UNSW unveils plan to entice world’s best academics amid ‘uncertain research ecosystems’
UNSW vice-chancellor says US academics are working within a research system ‘clearly under threat’, as the university launches a fresh bid to get a dozen of the world’s best academics to Australia.
The University of New South Wales has launched a fresh bid to lure a dozen of the best academics in the world to Australia, including US academics working within a research system that is “clearly under threat”.
Vice-chancellor Attila Brungs says UNSW’s new $14m fellowship program for 12 international academics was developed at “a moment in time” when there is “uncertainty in a number of research ecosystems, not just the US, but … around the world”.
“This is, unashamedly, how to build networks, how do we attract top researchers from around the world to Australia at a time when they’d be more interested in coming than they otherwise would be?” he said.
The 12-month to two-year fellowships will cover salary and relocation costs, and could convert to long-term roles.
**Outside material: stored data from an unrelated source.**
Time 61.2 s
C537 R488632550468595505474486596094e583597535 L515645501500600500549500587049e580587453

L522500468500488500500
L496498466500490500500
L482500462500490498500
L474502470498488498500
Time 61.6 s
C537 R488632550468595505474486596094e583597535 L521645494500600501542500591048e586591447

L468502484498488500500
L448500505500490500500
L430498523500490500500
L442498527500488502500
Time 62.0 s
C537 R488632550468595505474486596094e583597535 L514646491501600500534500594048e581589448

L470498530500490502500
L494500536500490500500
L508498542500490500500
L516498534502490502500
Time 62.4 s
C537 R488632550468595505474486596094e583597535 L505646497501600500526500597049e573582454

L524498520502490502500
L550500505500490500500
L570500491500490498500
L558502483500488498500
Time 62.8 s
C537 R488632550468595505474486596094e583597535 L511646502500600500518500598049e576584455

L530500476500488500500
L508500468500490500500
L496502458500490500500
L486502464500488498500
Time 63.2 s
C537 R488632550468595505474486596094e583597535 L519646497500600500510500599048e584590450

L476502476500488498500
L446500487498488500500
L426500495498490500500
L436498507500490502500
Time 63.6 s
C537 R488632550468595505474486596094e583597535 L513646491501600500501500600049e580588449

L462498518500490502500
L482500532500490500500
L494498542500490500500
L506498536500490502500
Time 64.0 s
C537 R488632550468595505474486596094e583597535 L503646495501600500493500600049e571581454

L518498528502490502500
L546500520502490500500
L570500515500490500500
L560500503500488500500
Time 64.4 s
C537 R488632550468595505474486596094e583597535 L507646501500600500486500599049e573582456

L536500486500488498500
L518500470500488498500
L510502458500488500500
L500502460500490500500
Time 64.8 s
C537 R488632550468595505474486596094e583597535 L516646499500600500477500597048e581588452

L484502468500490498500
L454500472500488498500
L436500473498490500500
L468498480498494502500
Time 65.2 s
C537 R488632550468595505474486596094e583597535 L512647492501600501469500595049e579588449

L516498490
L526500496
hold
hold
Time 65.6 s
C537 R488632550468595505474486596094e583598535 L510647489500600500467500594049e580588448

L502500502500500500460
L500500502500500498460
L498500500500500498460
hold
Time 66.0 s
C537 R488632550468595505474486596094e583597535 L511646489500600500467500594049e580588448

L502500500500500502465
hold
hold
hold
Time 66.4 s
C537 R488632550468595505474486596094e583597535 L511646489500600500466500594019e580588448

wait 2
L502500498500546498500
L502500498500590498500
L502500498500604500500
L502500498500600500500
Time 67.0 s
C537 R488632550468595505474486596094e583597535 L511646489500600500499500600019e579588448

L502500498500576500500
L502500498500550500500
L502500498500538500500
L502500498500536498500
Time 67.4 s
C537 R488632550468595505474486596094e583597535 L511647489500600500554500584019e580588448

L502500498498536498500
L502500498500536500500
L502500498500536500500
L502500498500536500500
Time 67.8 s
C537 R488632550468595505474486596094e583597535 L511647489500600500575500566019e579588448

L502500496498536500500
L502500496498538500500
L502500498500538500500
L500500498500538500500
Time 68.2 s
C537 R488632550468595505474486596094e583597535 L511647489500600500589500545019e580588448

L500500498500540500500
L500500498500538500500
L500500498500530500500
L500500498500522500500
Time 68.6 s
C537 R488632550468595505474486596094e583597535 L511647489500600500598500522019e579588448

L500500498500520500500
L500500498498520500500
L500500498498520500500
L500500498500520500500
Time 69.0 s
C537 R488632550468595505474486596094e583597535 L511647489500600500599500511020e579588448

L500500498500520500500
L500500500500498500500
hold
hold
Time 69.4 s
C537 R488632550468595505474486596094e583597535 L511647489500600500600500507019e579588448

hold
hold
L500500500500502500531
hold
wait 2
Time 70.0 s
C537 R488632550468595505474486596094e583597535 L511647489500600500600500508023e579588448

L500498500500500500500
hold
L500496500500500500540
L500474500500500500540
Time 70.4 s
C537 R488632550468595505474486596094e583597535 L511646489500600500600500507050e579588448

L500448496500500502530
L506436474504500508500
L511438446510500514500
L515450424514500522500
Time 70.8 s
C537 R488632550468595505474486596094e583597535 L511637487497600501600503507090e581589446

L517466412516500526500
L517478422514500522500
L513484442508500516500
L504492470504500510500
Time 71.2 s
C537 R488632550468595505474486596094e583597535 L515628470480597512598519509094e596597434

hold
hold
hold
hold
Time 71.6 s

Each fellowship has a number of PhD scholarships attached to “train the next generation of Australians to be the best in the world”.
“The US system is under threat at the moment. Their research system is clearly under threat,” Professor Brungs said.
“The US has an incredible research system. I’m trying to use this as an opportunity to get access to some brilliant parts of the US system, which is experiencing all sorts of perturbations, to make sure we build Australia’s capability and we build long-term networks, so that even if that perturbation diminished we still have those networks in place.”
To be successful for the Green Fellowship, named after solar pioneer Professor Martin Green, an academic’s research must either advance social and economic prosperity, enable healthy lives, accelerate the transition to a sustainable planet – such as green hydrogen – or strengthen societal resilience and security, which includes advanced manufacturing, artificial intelligence and dual-purpose defence research.
On the latter, Professor Brungs says, “we really want to make sure that UNSW and Australia has the best capability in the world”.
Productivity and sovereign capability challenge
“We’re trying to help Australia tackle some of the biggest challenges it has – productivity and sovereign capability. We have a big challenge around productivity, and universities are important. Part of that, be that labour productivity, be that innovation, be that multi-factor productivity and the research … getting the best research around the world, the best innovators around the world, will really help us on productivity,” he said.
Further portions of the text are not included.